Sobald man mit qualitativen Methoden das Was und Wie des Kundenstamms verstanden und entsprechende Segmente gebildet hat, muss man durchzählen, um zu verstehen, wo es sich lohnt zu investieren. In obiger Abbildung sind nur 2% der Kunden unseres Industrie-Klienten von Verfügbarkeit getrieben. Ihre Durchschnittsbestellung ist fast zwei Drittel kleiner als bei den Kunden, die durch ihre Beziehung oder der starken Marke getrieben sind. Unser Klient wird vermutlich die «Beziehung»-Kundenbasis verstärken wollen, weil diese gleich viel bestellt wie die über 50% Top-Kunden, die auf die starke Marke setzen.

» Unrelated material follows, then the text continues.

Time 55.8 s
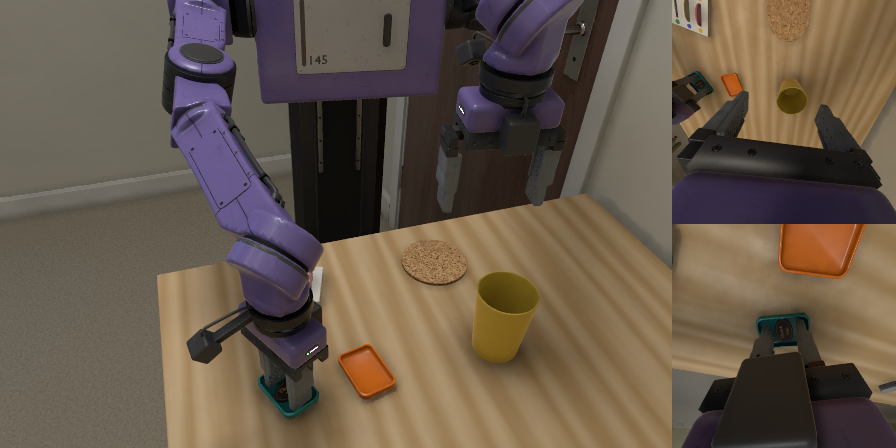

Wenn man die unterschiedlichen Kundentypen versteht, kann man sie auch in quantitativen Studien identifizieren. So kann man zum Beispiel herausfinden welche Angebotskomponenten für welche Kundentypen wichtig sind.
Im dargestellten Chart sieht man klar, was sich in vielen Stimmt-Projekten zeigt: Es gibt viele Basisfaktoren, die allen Kunden gleich wichtig sind (z.B. Lieferungen müssen pünktlich sein, Materialien müssen bestimmte physikalische Eigenschaften haben, …). Es gibt aber auch viele Begeisterungsfaktoren, die für die Kundengruppen unterschiedlich wichtig sind (in diesem Beispiel gibt es einen Faktor, der Kundengruppe 2 doppelt so wichtig ist wie Kundengruppe 1).